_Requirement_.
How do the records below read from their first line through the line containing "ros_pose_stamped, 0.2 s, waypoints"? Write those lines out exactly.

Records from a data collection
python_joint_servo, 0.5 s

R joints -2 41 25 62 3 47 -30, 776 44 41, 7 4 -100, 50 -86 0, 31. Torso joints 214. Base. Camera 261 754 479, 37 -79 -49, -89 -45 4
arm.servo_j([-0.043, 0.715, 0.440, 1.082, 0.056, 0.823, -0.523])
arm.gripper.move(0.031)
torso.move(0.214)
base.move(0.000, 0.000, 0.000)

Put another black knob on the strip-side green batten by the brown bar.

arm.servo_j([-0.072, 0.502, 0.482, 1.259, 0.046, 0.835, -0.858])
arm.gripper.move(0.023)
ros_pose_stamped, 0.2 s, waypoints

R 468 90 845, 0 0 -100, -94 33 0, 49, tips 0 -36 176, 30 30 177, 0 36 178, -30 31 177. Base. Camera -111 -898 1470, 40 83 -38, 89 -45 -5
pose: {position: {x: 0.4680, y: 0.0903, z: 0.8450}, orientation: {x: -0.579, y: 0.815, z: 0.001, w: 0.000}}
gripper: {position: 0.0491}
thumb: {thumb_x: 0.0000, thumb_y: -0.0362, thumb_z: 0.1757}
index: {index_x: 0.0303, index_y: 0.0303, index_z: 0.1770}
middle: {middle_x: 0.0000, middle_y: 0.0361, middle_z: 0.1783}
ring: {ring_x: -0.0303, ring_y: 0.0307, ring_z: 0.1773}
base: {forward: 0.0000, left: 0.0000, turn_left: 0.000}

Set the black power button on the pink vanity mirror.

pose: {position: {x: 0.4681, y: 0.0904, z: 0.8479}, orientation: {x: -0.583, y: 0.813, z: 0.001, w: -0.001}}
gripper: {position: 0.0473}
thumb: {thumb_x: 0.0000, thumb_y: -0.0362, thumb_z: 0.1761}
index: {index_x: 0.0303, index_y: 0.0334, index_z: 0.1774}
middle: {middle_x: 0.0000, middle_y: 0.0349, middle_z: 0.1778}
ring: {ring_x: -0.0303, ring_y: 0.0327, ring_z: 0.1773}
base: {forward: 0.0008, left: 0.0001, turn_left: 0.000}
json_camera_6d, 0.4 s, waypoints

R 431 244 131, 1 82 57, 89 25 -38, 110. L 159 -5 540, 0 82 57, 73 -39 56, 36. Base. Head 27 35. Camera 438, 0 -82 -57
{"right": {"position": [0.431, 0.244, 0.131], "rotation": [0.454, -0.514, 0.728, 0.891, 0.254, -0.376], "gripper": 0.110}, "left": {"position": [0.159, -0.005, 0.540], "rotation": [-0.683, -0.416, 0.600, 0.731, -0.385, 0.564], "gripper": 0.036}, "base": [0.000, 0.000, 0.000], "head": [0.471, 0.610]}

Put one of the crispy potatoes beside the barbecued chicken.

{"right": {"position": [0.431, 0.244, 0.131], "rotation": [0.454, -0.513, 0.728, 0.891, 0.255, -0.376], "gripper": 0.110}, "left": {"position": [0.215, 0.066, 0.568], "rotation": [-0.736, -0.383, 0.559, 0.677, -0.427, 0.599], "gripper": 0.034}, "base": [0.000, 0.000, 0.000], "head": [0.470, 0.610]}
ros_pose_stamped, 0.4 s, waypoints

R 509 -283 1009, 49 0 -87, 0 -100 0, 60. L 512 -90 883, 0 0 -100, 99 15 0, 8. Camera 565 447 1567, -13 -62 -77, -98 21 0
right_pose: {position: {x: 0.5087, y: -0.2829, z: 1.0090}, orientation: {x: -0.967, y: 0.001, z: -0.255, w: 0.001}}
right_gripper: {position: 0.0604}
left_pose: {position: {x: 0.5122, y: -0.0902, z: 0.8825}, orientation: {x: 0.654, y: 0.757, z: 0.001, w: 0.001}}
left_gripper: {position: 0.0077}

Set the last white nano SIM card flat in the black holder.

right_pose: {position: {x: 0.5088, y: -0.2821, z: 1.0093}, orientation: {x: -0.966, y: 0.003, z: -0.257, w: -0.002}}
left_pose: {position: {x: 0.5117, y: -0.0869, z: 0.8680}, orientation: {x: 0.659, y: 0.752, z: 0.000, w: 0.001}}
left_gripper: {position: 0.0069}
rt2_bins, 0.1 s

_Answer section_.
python_joint_servo, 0.5 s

R joints -2 41 25 62 3 47 -30, 776 44 41, 7 4 -100, 50 -86 0, 31. Torso joints 214. Base. Camera 261 754 479, 37 -79 -49, -89 -45 4
arm.servo_j([-0.043, 0.715, 0.440, 1.082, 0.056, 0.823, -0.523])
arm.gripper.move(0.031)
torso.move(0.214)
base.move(0.000, 0.000, 0.000)

Put another black knob on the strip-side green batten by the brown bar.

arm.servo_j([-0.072, 0.502, 0.482, 1.259, 0.046, 0.835, -0.858])
arm.gripper.move(0.023)
ros_pose_stamped, 0.2 s, waypoints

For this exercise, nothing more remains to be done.